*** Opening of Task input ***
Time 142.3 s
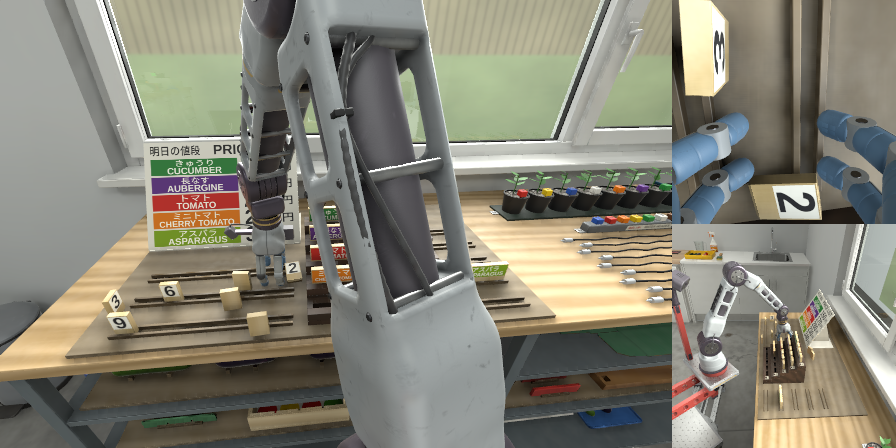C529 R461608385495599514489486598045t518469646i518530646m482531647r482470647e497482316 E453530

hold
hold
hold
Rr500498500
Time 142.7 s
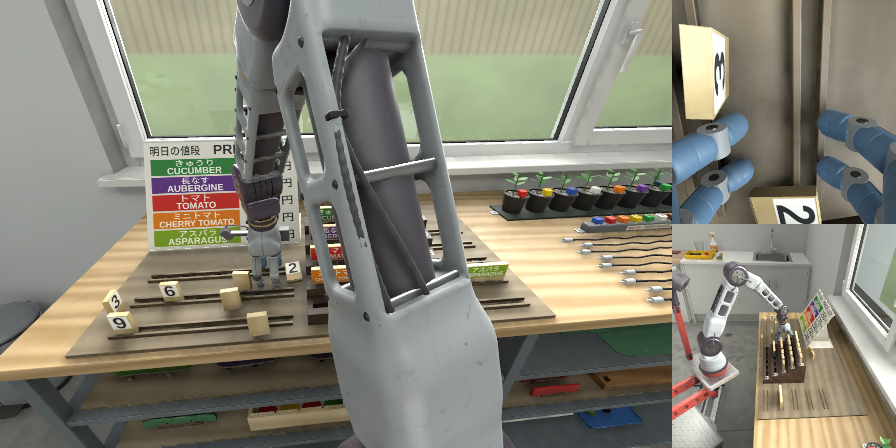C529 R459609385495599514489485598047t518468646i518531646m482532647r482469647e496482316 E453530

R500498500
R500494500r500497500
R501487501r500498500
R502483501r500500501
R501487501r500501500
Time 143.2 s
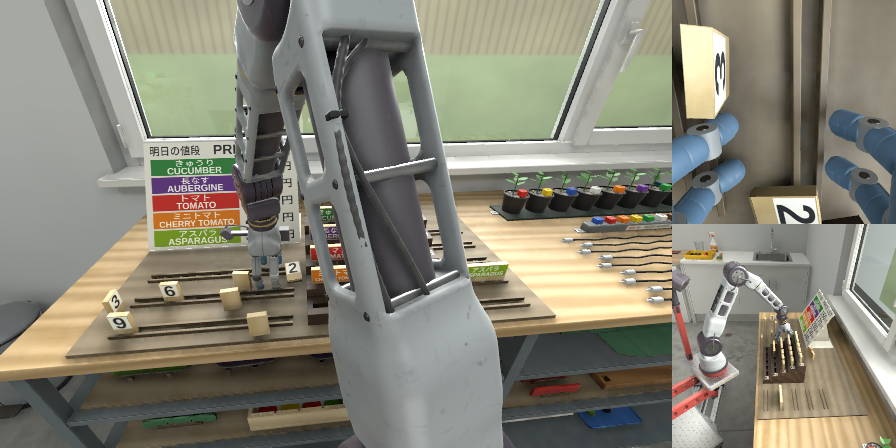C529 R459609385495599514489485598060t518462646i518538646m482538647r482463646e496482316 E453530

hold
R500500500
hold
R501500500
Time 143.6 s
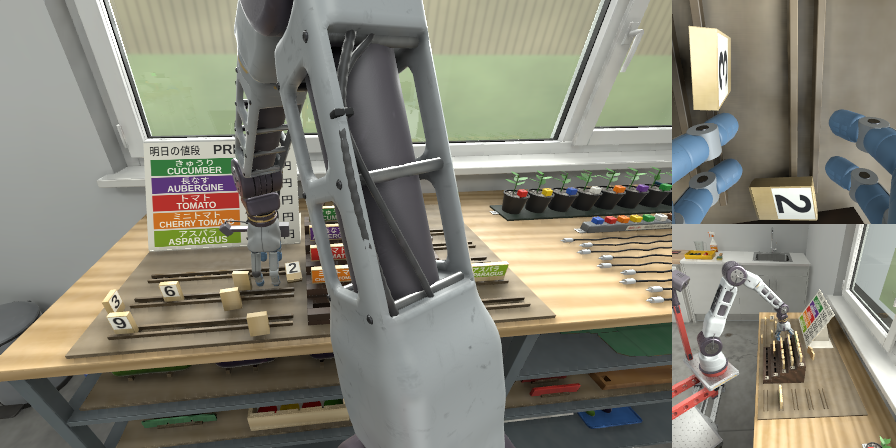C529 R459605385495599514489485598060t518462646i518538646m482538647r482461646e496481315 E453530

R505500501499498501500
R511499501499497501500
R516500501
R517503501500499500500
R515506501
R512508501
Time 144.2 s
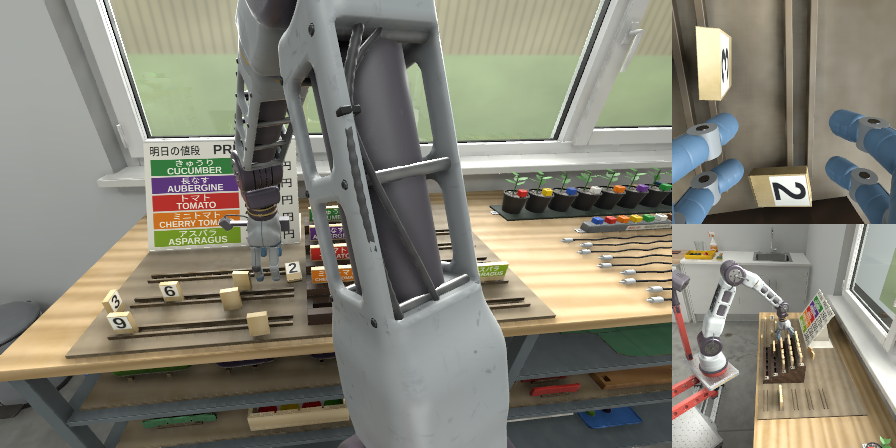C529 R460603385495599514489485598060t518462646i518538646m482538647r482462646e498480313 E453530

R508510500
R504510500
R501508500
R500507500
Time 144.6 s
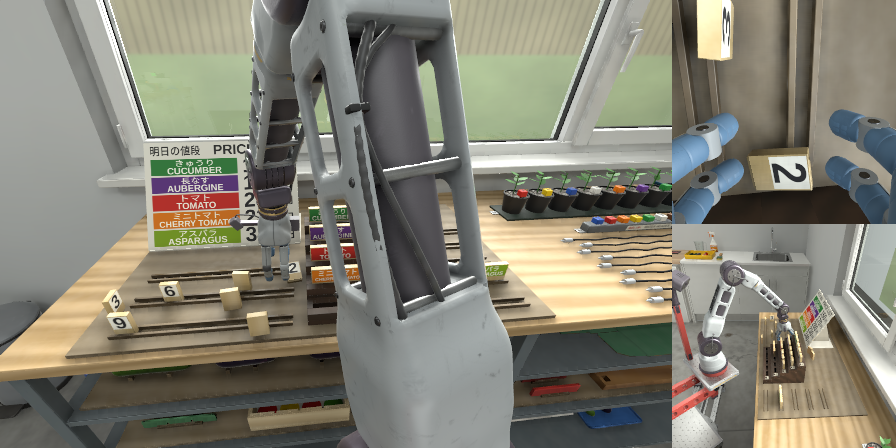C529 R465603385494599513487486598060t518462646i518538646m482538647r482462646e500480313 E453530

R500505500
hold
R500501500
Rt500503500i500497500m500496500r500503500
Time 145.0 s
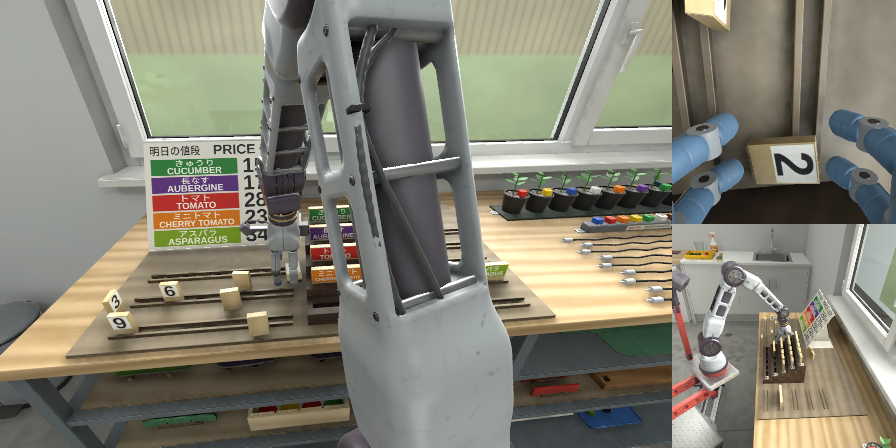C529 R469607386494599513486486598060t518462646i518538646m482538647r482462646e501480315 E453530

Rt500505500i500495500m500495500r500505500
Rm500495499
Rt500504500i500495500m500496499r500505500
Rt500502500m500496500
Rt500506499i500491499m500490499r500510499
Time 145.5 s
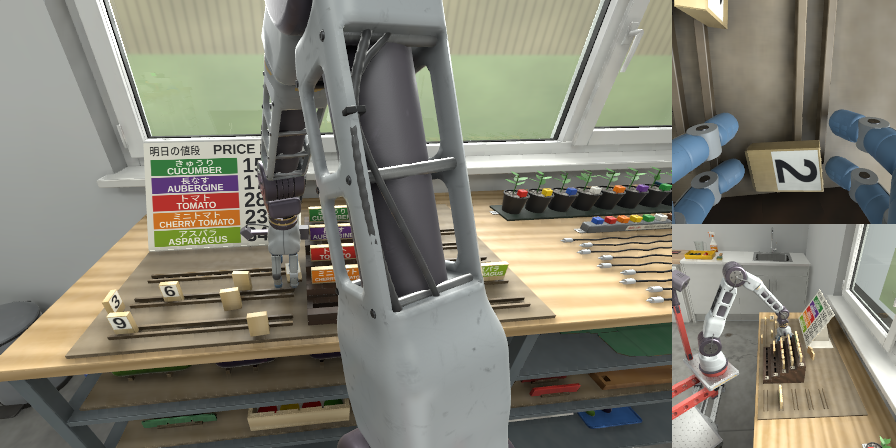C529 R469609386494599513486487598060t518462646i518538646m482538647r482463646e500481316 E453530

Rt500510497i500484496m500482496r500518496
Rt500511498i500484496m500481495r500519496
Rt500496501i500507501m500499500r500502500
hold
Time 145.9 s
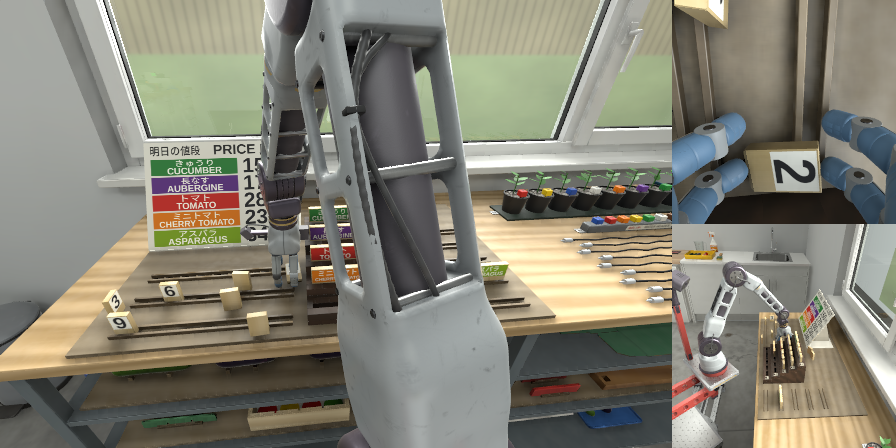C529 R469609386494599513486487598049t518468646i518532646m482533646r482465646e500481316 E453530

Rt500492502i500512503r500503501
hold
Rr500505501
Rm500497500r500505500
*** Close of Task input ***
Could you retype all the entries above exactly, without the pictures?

Time 142.3 s
C529 R461608385495599514489486598045t518469646i518530646m482531647r482470647e497482316 E453530

hold
hold
hold
Rr500498500
Time 142.7 s
C529 R459609385495599514489485598047t518468646i518531646m482532647r482469647e496482316 E453530

R500498500
R500494500r500497500
R501487501r500498500
R502483501r500500501
R501487501r500501500
Time 143.2 s
C529 R459609385495599514489485598060t518462646i518538646m482538647r482463646e496482316 E453530

hold
R500500500
hold
R501500500
Time 143.6 s
C529 R459605385495599514489485598060t518462646i518538646m482538647r482461646e496481315 E453530

R505500501499498501500
R511499501499497501500
R516500501
R517503501500499500500
R515506501
R512508501
Time 144.2 s
C529 R460603385495599514489485598060t518462646i518538646m482538647r482462646e498480313 E453530

R508510500
R504510500
R501508500
R500507500
Time 144.6 s
C529 R465603385494599513487486598060t518462646i518538646m482538647r482462646e500480313 E453530

R500505500
hold
R500501500
Rt500503500i500497500m500496500r500503500
Time 145.0 s
C529 R469607386494599513486486598060t518462646i518538646m482538647r482462646e501480315 E453530

Rt500505500i500495500m500495500r500505500
Rm500495499
Rt500504500i500495500m500496499r500505500
Rt500502500m500496500
Rt500506499i500491499m500490499r500510499
Time 145.5 s
C529 R469609386494599513486487598060t518462646i518538646m482538647r482463646e500481316 E453530

Rt500510497i500484496m500482496r500518496
Rt500511498i500484496m500481495r500519496
Rt500496501i500507501m500499500r500502500
hold
Time 145.9 s
C529 R469609386494599513486487598049t518468646i518532646m482533646r482465646e500481316 E453530

Rt500492502i500512503r500503501
hold
Rr500505501
Rm500497500r500505500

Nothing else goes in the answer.